West Coast Biotech Roundup: Amgen, Inslee, Fibrogen, Receptos & More

Amgen keeps adding to the layoffs, the governor of Washington has a lot to say to Xconomy about his state’s life sciences industry, and San Francisco’s Fibrogen hopes to crank up the IPO engine. Let’s get to the roundup.

—Under hedge fund pressure to break itself up, Amgen (NASDAQ: AMGN) of Thousand Oaks, CA, instead said Tuesday it would lay off up to 1,100 more employees than it had previously announced in late July. The restructuring, which will hit Seattle particularly hard, will now encompass up to 4,000 layoffs, and Amgen will take approximately a $1 billion charge.
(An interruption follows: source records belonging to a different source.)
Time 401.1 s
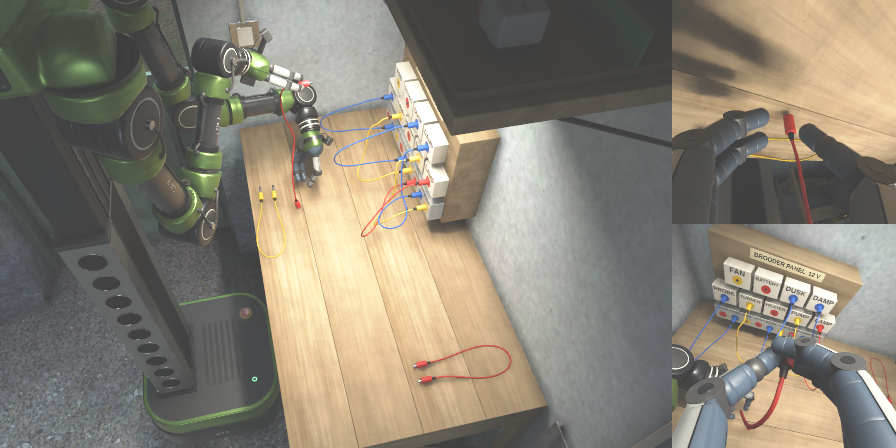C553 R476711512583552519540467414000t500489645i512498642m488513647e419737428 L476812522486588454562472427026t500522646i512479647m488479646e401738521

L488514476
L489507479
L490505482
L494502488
—The Washington Biotechnology & Biomedical Association released its annual economic impact report Wednesday for the life science sector, which added $11.4 billion to the state’s gross domestic product in fiscal 2013. At a life sciences summit in Seattle, Xconomy sat down to interview Washington Gov. Jay Inslee (pictured) about the impact of his state’s budget woes on the life sciences and other state matters.
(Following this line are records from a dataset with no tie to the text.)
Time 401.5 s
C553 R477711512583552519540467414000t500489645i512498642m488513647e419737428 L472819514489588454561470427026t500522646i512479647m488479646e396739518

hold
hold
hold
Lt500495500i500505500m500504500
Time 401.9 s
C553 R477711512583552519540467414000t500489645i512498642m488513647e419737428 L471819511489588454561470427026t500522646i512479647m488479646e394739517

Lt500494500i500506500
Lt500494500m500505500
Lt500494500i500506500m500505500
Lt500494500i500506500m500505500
—Although biotech IPOs are no longer arriving at the breakneck pace we saw earlier this year, San Francisco’s Fibrogen set terms for a Nasdaq debut that could give the biotech a $1 billion market cap. It is aiming to sell 7.1 million shares in the $16 to $19 per-share range. Its most advanced drugs are in Phase 3 and Phase 2 to treat anemia and idiopathic pulmonary fibrosis, respectively.

—San Diego’s Zogenix (NASDAQ: ZGNX), a maker of treatments for pain-related and central nervous system disorders, acquired U.K.-based Brabant Pharma for $20 million in cash and $15 million in stock, plus potential future milestone and royalty payments. The deal gives Zogenix fenfluramine, Brabant’s experimental drug which recently received orphan designation in the U.S. and Europe for treating children with life-threatening seizures associated with Dravet syndrome.

—Receptos (NASDAQ: RCPT) of San Diego reported Monday positive Phase 2 data in ulcerative colitis for its drug RPC1063 and said it plans to push it into Phase 3 in 2015.

—Vida, a San Francisco company with a health-coaching app, raised $5 million in Series A funding from Khosla Ventures, Aspect Ventures, and others.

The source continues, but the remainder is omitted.